Впрочем, «небрежение» – наверное всё-таки не то слово, которое должно быть употреблено здесь. В действительности на развитие производительных сил демократического полиса накладывает свою печать всё та же мифологема свободы. Свобода государства – это далеко не в последнюю очередь и его полная хозяйственная независимость. А ещё свобода – это постоянная готовность к войне со всеми её врагами. Готовность же к вооружённому противостоянию чуть ли не всему, что расположено за периметром границ его «союза», тем более исключает какую бы то ни было зависимость полиса от явного ли, потенциального… любого противника. Поэтому экономика демократического государства обязана, больше того – обречена быть автаркичной (от греч. autarkeia – самоудовлетворение), то есть абсолютно герметичной, замкнутой в рамках государственных границ. Конечно, полной автаркии достичь никому никогда не удавалось, но тенденция к хозяйственной самоизоляции тем сильней, чем острее жажда свободы. Меж тем автаркия пусть и позволяет создать временное военное преобладание над противником, но всё же в конечном счёте наносит невосполнимый ущерб любой экономике.
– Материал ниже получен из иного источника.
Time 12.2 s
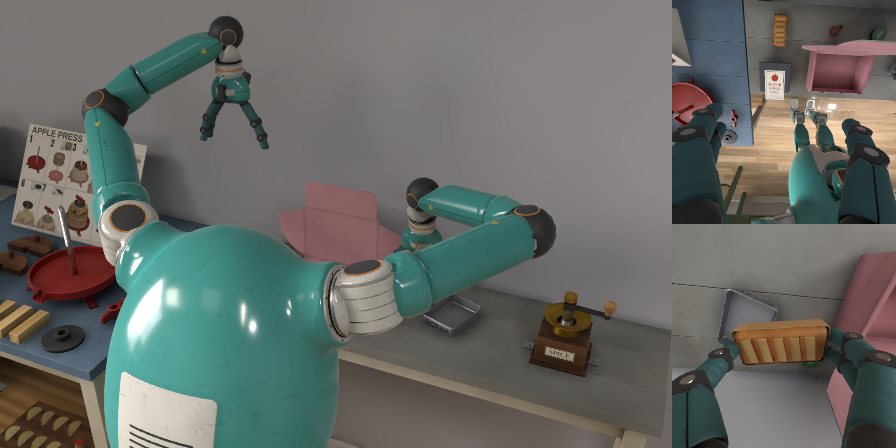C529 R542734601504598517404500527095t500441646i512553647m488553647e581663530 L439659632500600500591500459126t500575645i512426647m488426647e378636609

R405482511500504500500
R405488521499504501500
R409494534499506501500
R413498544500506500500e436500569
Это ещё будет доказано историей не только античного мира.
Кстати, именно такой взгляд демократического полиса на свою свободу, а значит и на автаркию, порождал не просто идеологию – настоящий культ бедности. Именно бедность связывалась им с добродетелью, богатство и роскошь приличествовали только рабству и были неотделимы от всех связанных с ними пороков. Плутарх от имени Александра говорит: «Разве не видят они, сравнивая свой образ жизни с образом жизни персов, что нет ничего более рабского, чем роскошь и нега».[151]
Тит Ливий уже в Предисловии к своему грандиозному труду (11—12) пишет: «Не было никогда государства более великого, более благочестивого, более богатого добрыми примерами, куда алчность и роскошь проникли бы так поздно, где так долго и так высоко чтили бы бедность и бережливость. Да, чем меньше было имущество, тем меньшею была жадность; лишь недавно богатство привело за собою корыстолюбие, а избыток удовольствий – готовность погубить все ради роскоши и телесных утех».[152] «Начало порчи и недуга Лакедемонского государства, – пишет Плутарх, – восходит примерно к тем временам, когда спартанцы, низвергнув афинское владычество, наводнили собственный город золотом и серебром»[153].Говоря о причинной обусловленности упадка и разложения, нужно иметь в виду, что постоянные войны и связанная с этим невозможность развивать собственную экономику постепенно истощали самый ценный ресурс полиса. Мы сказали, что даже умножая свои союзы, город в конечном счёте может принудить их к исполнению союзнического долга на поле боя только опираясь на боевые качества собственной фаланги. Но она состоит уже не из былых героев. Так, например, спартанская фаланга при Ликурге состояла из девяти тысяч тяжело вооружённых гоплитов. Геродот, устами Демарата, отвечающего персидскому царю, говорит о том, что в Спарте около восьми тысяч «мужей», подобных тем, что сражались и пали в Фермопильском ущелье;[154]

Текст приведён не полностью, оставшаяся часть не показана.